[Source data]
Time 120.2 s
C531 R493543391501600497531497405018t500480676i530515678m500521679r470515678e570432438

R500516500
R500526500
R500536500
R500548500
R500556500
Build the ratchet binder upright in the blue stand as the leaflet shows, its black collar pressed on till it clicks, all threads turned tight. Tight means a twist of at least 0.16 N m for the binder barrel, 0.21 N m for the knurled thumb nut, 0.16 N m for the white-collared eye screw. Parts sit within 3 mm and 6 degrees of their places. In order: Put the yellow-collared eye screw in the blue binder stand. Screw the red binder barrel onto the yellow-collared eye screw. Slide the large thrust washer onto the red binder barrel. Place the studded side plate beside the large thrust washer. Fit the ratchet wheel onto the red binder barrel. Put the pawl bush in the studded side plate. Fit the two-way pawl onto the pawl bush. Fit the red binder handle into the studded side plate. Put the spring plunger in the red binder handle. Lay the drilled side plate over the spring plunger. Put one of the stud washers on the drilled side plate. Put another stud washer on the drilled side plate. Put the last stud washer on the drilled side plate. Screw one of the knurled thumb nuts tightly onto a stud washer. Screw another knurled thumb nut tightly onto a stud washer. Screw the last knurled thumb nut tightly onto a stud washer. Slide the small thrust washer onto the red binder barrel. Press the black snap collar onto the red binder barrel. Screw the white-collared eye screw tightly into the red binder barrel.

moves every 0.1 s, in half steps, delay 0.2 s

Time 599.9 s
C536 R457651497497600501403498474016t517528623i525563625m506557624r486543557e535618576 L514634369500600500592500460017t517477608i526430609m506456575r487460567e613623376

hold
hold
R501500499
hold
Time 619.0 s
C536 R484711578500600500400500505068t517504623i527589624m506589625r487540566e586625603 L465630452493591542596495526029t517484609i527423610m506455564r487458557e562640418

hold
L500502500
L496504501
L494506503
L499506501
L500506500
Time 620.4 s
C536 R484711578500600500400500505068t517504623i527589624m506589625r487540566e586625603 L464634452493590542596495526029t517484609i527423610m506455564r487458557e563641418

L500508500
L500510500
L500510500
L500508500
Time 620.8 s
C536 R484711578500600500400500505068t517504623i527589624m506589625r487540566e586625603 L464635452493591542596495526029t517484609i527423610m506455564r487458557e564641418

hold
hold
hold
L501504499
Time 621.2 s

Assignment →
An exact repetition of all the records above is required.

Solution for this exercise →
Time 120.2 s
C531 R493543391501600497531497405018t500480676i530515678m500521679r470515678e570432438

R500516500
R500526500
R500536500
R500548500
R500556500
Build the ratchet binder upright in the blue stand as the leaflet shows, its black collar pressed on till it clicks, all threads turned tight. Tight means a twist of at least 0.16 N m for the binder barrel, 0.21 N m for the knurled thumb nut, 0.16 N m for the white-collared eye screw. Parts sit within 3 mm and 6 degrees of their places. In order: Put the yellow-collared eye screw in the blue binder stand. Screw the red binder barrel onto the yellow-collared eye screw. Slide the large thrust washer onto the red binder barrel. Place the studded side plate beside the large thrust washer. Fit the ratchet wheel onto the red binder barrel. Put the pawl bush in the studded side plate. Fit the two-way pawl onto the pawl bush. Fit the red binder handle into the studded side plate. Put the spring plunger in the red binder handle. Lay the drilled side plate over the spring plunger. Put one of the stud washers on the drilled side plate. Put another stud washer on the drilled side plate. Put the last stud washer on the drilled side plate. Screw one of the knurled thumb nuts tightly onto a stud washer. Screw another knurled thumb nut tightly onto a stud washer. Screw the last knurled thumb nut tightly onto a stud washer. Slide the small thrust washer onto the red binder barrel. Press the black snap collar onto the red binder barrel. Screw the white-collared eye screw tightly into the red binder barrel.

moves every 0.1 s, in half steps, delay 0.2 s

Time 599.9 s
C536 R457651497497600501403498474016t517528623i525563625m506557624r486543557e535618576 L514634369500600500592500460017t517477608i526430609m506456575r487460567e613623376

hold
hold
R501500499
hold
Time 619.0 s
C536 R484711578500600500400500505068t517504623i527589624m506589625r487540566e586625603 L465630452493591542596495526029t517484609i527423610m506455564r487458557e562640418

hold
L500502500
L496504501
L494506503
L499506501
L500506500
Time 620.4 s
C536 R484711578500600500400500505068t517504623i527589624m506589625r487540566e586625603 L464634452493590542596495526029t517484609i527423610m506455564r487458557e563641418

L500508500
L500510500
L500510500
L500508500
Time 620.8 s
C536 R484711578500600500400500505068t517504623i527589624m506589625r487540566e586625603 L464635452493591542596495526029t517484609i527423610m506455564r487458557e564641418

hold
hold
hold
L501504499
Time 621.2 s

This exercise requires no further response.